英雄が生まれなくなってから純粋な聖剣使いを見るのはうちのアーサーとジャンヌ以来か、あの時も思ったがいい魂だ、悪魔となっても輝きが曇ることがない。

本当に将来が楽しみな少女だ。

 

 

「次は私ですね。搭城 小猫。駒は『戦車』です。好きな物は甘味全般です。これからよろしくお願いします」

 

「ふむ、因み私も甘味好きなんだか……これを見てどう思う?」

 

私は異次元倉庫から一つのどら焼きを取り出す。

それを見た子猫は目を見開いて驚く。

 

「ま、まさか、そのどら焼きは!」

 

「ああ、大手和菓子チェーン店、『鈴菜庵』、その本店だけで販売される限定どら焼き。1日に30個という少ない数であるがそのあまりの美味しさと、その手に入りにくさから甘味マニアの間では『伝説のどら焼き』と呼ばれるている。私もここのどら焼きが食べたくて今日の朝、本店に行って一番で買ってきた物だ……お近づきの印にどうかな?」

 

「……ふ、貴方とは仲良くなれそうな気がします。アルテラ先輩」

 

「なに、こちらこそよろしく頼むよ、小猫」

 

うむ、やはり聞いてた通り同士であったか、私が人間の次に好きなのが料理だ。

その中でも甘味と呼ばれるお菓子全般が大好きだ。

しかしこの子が黒歌の妹か、確かに何処か彼女の面影があるな。

すぐにでも姉に会わせてやりたいが、今はまだダメだ。

サーゼクスに頼んでいるから直に大丈夫になると思うが、もう少しの待ってくれよ子猫。

しかしこの子は姉よりも仙術の適性があるようだ、鍛えれば化けるなこの子は。

 

「次は私ですか? えっと、私はアーシア・アルジェントと申します。駒は『僧侶』です。よろしくお願いします」

 

「よろしく頼む。アーシアと呼んでもいいか?」

 

「はい! 喜んで!」

 

「そうか、仲良くしよう、アーシア」

 

この子は確かうちの奴らがマークしていた子か。

確か神器は『聖母の微笑み』と呼ばれる回復系の神器。

どんなものも癒すことができるその力のせいで聖女と呼ばれ、そして悪魔を癒したため魔女と呼ばれ、迫害された少女。
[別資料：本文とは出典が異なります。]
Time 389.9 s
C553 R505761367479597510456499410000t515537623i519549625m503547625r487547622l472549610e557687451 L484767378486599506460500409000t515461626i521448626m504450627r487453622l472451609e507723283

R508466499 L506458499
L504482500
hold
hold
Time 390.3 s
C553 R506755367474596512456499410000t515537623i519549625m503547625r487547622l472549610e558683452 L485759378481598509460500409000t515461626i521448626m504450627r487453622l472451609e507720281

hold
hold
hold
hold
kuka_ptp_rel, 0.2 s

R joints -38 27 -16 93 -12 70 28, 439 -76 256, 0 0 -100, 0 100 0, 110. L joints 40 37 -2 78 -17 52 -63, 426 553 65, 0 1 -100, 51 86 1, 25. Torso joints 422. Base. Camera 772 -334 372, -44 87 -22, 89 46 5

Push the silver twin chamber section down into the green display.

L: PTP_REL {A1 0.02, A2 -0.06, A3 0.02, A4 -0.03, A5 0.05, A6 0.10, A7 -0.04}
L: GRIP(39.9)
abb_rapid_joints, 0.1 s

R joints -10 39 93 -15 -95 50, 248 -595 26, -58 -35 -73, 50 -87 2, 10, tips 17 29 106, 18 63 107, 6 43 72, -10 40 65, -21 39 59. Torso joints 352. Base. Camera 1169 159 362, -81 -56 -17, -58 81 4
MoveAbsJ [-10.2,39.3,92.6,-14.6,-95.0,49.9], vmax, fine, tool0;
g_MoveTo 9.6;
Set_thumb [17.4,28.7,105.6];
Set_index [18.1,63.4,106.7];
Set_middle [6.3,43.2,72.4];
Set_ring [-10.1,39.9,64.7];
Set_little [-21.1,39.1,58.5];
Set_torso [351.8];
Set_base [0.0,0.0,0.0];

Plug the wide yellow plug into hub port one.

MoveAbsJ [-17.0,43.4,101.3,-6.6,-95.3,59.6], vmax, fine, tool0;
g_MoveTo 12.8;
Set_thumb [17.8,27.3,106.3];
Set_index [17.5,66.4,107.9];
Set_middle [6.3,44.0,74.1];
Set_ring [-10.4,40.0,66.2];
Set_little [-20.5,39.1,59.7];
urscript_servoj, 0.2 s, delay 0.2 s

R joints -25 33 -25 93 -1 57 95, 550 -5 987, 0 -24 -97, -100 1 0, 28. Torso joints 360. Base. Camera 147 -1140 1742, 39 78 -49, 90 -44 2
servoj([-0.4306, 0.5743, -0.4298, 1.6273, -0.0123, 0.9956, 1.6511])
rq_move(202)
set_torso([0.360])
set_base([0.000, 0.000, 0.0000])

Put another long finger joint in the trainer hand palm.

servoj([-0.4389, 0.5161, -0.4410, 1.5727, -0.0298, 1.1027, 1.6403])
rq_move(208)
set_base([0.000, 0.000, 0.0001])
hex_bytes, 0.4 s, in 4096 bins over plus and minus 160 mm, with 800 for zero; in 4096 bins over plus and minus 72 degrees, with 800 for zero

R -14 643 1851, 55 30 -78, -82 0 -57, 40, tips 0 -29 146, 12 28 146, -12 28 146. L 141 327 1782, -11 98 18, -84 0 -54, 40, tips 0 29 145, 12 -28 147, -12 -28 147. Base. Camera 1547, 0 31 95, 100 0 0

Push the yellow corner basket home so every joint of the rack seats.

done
こうして会うのは初めてだか、成る程、とてもいい子だ。

そしてその魂はとても輝いている。

現代の聖人とも言える存在と言うわけか。

 

 

「ぼ、僕ですか! ええ、えっと、ギャスパー・ヴラディと言います! こ、駒は『僧侶』です!よ、よろしくお願いします!」

 

「こちらこそ。まあ、そんなに堅くならなくてもいい。気軽にアルテラと呼んでくれ」

 

「ぜ、ぜぜぜ、善処しますぅ!」

 

ふむ、対人恐怖症と聞いていたが、予想以上だな。

見た所私だけに怯えているみたいだし、極度の人見知りと考えればいいか。

しかしヴラディか、伯爵の子孫と言うわけか、しかしこの子に眠っている力は……いや、私が何か言うべきではないな。

これは彼の問題だ、私が関与するべきでは無いだろう。

 

「最後は俺だな、俺は兵藤 一誠。駒は『兵士』で一応赤龍帝です」

 

「ああ、知っているよ。君のことはうちのヴァーリが気にしていたからな」

 

「そうなのか? 俺にはそうは思えなかったんだけど」

 

「……ふふ、その様子だとヴァーリに何か言われたようだな。まあ彼奴は見ての通りの戦闘狂だ、だから余り気にしなくてもいいぞ。ゆっくり君のペースで強くなればいいさ」

 

「そう言うもんですか?」

 

「ああ、そう言うものだ、これからよろしくな一誠」

 

今代の赤龍帝、確かに私が知っている赤龍帝の中でも今の彼は断トツで弱いな。

しかし面白い。彼の魂はとても面白い。

ここまでピンクな色をした魂と言うのも珍しい、一体どれほどの変態だと言うのだろうか。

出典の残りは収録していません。